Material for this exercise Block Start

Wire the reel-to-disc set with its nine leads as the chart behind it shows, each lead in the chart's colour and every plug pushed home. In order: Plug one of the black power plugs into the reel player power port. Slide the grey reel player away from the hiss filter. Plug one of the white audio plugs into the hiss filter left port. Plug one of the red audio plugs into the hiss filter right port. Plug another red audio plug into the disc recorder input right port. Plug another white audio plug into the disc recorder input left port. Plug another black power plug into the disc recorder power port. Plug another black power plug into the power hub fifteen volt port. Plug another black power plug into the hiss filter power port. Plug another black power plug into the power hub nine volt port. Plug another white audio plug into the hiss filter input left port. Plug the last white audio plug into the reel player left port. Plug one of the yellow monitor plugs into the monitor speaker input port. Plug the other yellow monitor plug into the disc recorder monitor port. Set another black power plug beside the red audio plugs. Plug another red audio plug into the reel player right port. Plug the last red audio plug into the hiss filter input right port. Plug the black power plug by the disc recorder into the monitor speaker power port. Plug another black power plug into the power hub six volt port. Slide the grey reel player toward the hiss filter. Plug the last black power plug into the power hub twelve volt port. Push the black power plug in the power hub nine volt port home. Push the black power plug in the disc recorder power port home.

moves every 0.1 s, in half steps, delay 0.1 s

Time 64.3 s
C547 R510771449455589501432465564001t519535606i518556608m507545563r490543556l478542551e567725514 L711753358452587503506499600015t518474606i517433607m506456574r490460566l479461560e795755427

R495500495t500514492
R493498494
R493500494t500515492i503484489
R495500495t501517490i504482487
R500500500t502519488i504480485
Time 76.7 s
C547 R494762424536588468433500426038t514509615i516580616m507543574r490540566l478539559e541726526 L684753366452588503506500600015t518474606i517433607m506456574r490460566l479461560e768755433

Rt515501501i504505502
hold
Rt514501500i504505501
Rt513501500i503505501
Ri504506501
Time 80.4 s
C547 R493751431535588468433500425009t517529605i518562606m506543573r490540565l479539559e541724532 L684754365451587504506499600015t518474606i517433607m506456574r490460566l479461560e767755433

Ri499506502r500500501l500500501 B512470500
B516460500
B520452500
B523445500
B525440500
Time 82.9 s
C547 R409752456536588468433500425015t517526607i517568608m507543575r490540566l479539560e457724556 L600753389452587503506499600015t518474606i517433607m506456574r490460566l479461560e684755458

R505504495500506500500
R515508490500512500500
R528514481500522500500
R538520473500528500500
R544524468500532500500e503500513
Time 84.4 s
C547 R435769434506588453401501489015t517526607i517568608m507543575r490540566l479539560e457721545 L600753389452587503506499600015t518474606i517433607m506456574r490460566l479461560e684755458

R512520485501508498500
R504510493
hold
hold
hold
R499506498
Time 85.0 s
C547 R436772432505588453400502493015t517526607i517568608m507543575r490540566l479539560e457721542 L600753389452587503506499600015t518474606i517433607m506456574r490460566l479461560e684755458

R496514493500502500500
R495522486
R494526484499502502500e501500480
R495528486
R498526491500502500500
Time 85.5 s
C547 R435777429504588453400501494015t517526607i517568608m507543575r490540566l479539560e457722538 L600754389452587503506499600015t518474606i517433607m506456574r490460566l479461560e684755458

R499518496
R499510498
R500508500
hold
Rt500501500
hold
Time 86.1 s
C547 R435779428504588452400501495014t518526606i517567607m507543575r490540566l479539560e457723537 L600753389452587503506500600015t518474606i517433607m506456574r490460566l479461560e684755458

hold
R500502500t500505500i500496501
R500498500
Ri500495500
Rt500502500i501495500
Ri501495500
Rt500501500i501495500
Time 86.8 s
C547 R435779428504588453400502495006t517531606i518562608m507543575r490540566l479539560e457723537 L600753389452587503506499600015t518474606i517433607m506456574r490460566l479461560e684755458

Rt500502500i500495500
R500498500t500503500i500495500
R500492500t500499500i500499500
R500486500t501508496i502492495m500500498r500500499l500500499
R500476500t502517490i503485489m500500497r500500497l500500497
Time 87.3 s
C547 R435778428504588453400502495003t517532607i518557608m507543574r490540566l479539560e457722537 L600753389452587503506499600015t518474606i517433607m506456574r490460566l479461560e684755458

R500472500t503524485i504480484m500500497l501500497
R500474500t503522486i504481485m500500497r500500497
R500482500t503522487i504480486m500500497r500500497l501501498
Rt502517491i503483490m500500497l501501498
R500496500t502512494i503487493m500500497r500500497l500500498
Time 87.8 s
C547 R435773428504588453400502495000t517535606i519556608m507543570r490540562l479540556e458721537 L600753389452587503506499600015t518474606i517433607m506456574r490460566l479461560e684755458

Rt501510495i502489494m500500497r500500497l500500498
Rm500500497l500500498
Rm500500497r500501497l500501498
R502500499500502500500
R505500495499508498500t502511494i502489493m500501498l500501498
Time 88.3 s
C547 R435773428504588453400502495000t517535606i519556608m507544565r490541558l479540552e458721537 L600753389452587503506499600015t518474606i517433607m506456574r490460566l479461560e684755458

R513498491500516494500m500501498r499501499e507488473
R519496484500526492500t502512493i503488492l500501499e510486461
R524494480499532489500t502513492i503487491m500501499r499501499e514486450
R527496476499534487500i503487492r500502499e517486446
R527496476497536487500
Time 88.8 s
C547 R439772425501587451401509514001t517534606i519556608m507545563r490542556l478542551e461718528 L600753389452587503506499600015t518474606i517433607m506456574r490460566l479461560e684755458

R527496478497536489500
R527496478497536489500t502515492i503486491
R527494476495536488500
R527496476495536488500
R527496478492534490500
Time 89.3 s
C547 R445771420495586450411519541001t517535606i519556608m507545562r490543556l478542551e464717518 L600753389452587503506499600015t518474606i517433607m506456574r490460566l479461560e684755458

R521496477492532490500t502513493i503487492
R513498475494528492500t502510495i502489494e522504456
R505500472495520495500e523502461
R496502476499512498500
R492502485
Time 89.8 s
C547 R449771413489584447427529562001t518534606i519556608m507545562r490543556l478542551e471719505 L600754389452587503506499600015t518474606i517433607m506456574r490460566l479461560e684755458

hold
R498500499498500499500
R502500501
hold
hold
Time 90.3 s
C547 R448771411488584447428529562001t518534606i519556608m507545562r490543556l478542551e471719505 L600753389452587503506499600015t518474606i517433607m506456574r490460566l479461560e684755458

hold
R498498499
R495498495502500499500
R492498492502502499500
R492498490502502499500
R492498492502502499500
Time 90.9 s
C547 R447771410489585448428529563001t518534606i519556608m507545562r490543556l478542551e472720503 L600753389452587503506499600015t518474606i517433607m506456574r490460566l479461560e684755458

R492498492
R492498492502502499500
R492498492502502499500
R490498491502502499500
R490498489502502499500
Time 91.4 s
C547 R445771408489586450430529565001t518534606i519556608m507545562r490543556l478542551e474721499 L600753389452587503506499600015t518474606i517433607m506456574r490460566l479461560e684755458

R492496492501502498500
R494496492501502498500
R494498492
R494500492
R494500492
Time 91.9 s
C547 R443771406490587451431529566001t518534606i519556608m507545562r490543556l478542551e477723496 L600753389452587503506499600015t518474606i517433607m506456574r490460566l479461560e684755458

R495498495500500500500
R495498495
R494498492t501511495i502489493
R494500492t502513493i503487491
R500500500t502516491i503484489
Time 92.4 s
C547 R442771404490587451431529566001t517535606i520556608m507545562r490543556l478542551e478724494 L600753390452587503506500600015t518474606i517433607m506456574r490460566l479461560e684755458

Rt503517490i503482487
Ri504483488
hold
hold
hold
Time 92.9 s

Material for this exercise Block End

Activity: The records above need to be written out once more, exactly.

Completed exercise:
Wire the reel-to-disc set with its nine leads as the chart behind it shows, each lead in the chart's colour and every plug pushed home. In order: Plug one of the black power plugs into the reel player power port. Slide the grey reel player away from the hiss filter. Plug one of the white audio plugs into the hiss filter left port. Plug one of the red audio plugs into the hiss filter right port. Plug another red audio plug into the disc recorder input right port. Plug another white audio plug into the disc recorder input left port. Plug another black power plug into the disc recorder power port. Plug another black power plug into the power hub fifteen volt port. Plug another black power plug into the hiss filter power port. Plug another black power plug into the power hub nine volt port. Plug another white audio plug into the hiss filter input left port. Plug the last white audio plug into the reel player left port. Plug one of the yellow monitor plugs into the monitor speaker input port. Plug the other yellow monitor plug into the disc recorder monitor port. Set another black power plug beside the red audio plugs. Plug another red audio plug into the reel player right port. Plug the last red audio plug into the hiss filter input right port. Plug the black power plug by the disc recorder into the monitor speaker power port. Plug another black power plug into the power hub six volt port. Slide the grey reel player toward the hiss filter. Plug the last black power plug into the power hub twelve volt port. Push the black power plug in the power hub nine volt port home. Push the black power plug in the disc recorder power port home.

moves every 0.1 s, in half steps, delay 0.1 s

Time 64.3 s
C547 R510771449455589501432465564001t519535606i518556608m507545563r490543556l478542551e567725514 L711753358452587503506499600015t518474606i517433607m506456574r490460566l479461560e795755427

R495500495t500514492
R493498494
R493500494t500515492i503484489
R495500495t501517490i504482487
R500500500t502519488i504480485
Time 76.7 s
C547 R494762424536588468433500426038t514509615i516580616m507543574r490540566l478539559e541726526 L684753366452588503506500600015t518474606i517433607m506456574r490460566l479461560e768755433

Rt515501501i504505502
hold
Rt514501500i504505501
Rt513501500i503505501
Ri504506501
Time 80.4 s
C547 R493751431535588468433500425009t517529605i518562606m506543573r490540565l479539559e541724532 L684754365451587504506499600015t518474606i517433607m506456574r490460566l479461560e767755433

Ri499506502r500500501l500500501 B512470500
B516460500
B520452500
B523445500
B525440500
Time 82.9 s
C547 R409752456536588468433500425015t517526607i517568608m507543575r490540566l479539560e457724556 L600753389452587503506499600015t518474606i517433607m506456574r490460566l479461560e684755458

R505504495500506500500
R515508490500512500500
R528514481500522500500
R538520473500528500500
R544524468500532500500e503500513
Time 84.4 s
C547 R435769434506588453401501489015t517526607i517568608m507543575r490540566l479539560e457721545 L600753389452587503506499600015t518474606i517433607m506456574r490460566l479461560e684755458

R512520485501508498500
R504510493
hold
hold
hold
R499506498
Time 85.0 s
C547 R436772432505588453400502493015t517526607i517568608m507543575r490540566l479539560e457721542 L600753389452587503506499600015t518474606i517433607m506456574r490460566l479461560e684755458

R496514493500502500500
R495522486
R494526484499502502500e501500480
R495528486
R498526491500502500500
Time 85.5 s
C547 R435777429504588453400501494015t517526607i517568608m507543575r490540566l479539560e457722538 L600754389452587503506499600015t518474606i517433607m506456574r490460566l479461560e684755458

R499518496
R499510498
R500508500
hold
Rt500501500
hold
Time 86.1 s
C547 R435779428504588452400501495014t518526606i517567607m507543575r490540566l479539560e457723537 L600753389452587503506500600015t518474606i517433607m506456574r490460566l479461560e684755458

hold
R500502500t500505500i500496501
R500498500
Ri500495500
Rt500502500i501495500
Ri501495500
Rt500501500i501495500
Time 86.8 s
C547 R435779428504588453400502495006t517531606i518562608m507543575r490540566l479539560e457723537 L600753389452587503506499600015t518474606i517433607m506456574r490460566l479461560e684755458

Rt500502500i500495500
R500498500t500503500i500495500
R500492500t500499500i500499500
R500486500t501508496i502492495m500500498r500500499l500500499
R500476500t502517490i503485489m500500497r500500497l500500497
Time 87.3 s
C547 R435778428504588453400502495003t517532607i518557608m507543574r490540566l479539560e457722537 L600753389452587503506499600015t518474606i517433607m506456574r490460566l479461560e684755458

R500472500t503524485i504480484m500500497l501500497
R500474500t503522486i504481485m500500497r500500497
R500482500t503522487i504480486m500500497r500500497l501501498
Rt502517491i503483490m500500497l501501498
R500496500t502512494i503487493m500500497r500500497l500500498
Time 87.8 s
C547 R435773428504588453400502495000t517535606i519556608m507543570r490540562l479540556e458721537 L600753389452587503506499600015t518474606i517433607m506456574r490460566l479461560e684755458

Rt501510495i502489494m500500497r500500497l500500498
Rm500500497l500500498
Rm500500497r500501497l500501498
R502500499500502500500
R505500495499508498500t502511494i502489493m500501498l500501498
Time 88.3 s
C547 R435773428504588453400502495000t517535606i519556608m507544565r490541558l479540552e458721537 L600753389452587503506499600015t518474606i517433607m506456574r490460566l479461560e684755458

R513498491500516494500m500501498r499501499e507488473
R519496484500526492500t502512493i503488492l500501499e510486461
R524494480499532489500t502513492i503487491m500501499r499501499e514486450
R527496476499534487500i503487492r500502499e517486446
R527496476497536487500
Time 88.8 s
C547 R439772425501587451401509514001t517534606i519556608m507545563r490542556l478542551e461718528 L600753389452587503506499600015t518474606i517433607m506456574r490460566l479461560e684755458

R527496478497536489500
R527496478497536489500t502515492i503486491
R527494476495536488500
R527496476495536488500
R527496478492534490500
Time 89.3 s
C547 R445771420495586450411519541001t517535606i519556608m507545562r490543556l478542551e464717518 L600753389452587503506499600015t518474606i517433607m506456574r490460566l479461560e684755458

R521496477492532490500t502513493i503487492
R513498475494528492500t502510495i502489494e522504456
R505500472495520495500e523502461
R496502476499512498500
R492502485
Time 89.8 s
C547 R449771413489584447427529562001t518534606i519556608m507545562r490543556l478542551e471719505 L600754389452587503506499600015t518474606i517433607m506456574r490460566l479461560e684755458

hold
R498500499498500499500
R502500501
hold
hold
Time 90.3 s
C547 R448771411488584447428529562001t518534606i519556608m507545562r490543556l478542551e471719505 L600753389452587503506499600015t518474606i517433607m506456574r490460566l479461560e684755458

hold
R498498499
R495498495502500499500
R492498492502502499500
R492498490502502499500
R492498492502502499500
Time 90.9 s
C547 R447771410489585448428529563001t518534606i519556608m507545562r490543556l478542551e472720503 L600753389452587503506499600015t518474606i517433607m506456574r490460566l479461560e684755458

R492498492
R492498492502502499500
R492498492502502499500
R490498491502502499500
R490498489502502499500
Time 91.4 s
C547 R445771408489586450430529565001t518534606i519556608m507545562r490543556l478542551e474721499 L600753389452587503506499600015t518474606i517433607m506456574r490460566l479461560e684755458

R492496492501502498500
R494496492501502498500
R494498492
R494500492
R494500492
Time 91.9 s
C547 R443771406490587451431529566001t518534606i519556608m507545562r490543556l478542551e477723496 L600753389452587503506499600015t518474606i517433607m506456574r490460566l479461560e684755458

R495498495500500500500
R495498495
R494498492t501511495i502489493
R494500492t502513493i503487491
R500500500t502516491i503484489
Time 92.4 s
C547 R442771404490587451431529566001t517535606i520556608m507545562r490543556l478542551e478724494 L600753390452587503506500600015t518474606i517433607m506456574r490460566l479461560e684755458

Rt503517490i503482487
Ri504483488
hold
hold
hold
Time 92.9 s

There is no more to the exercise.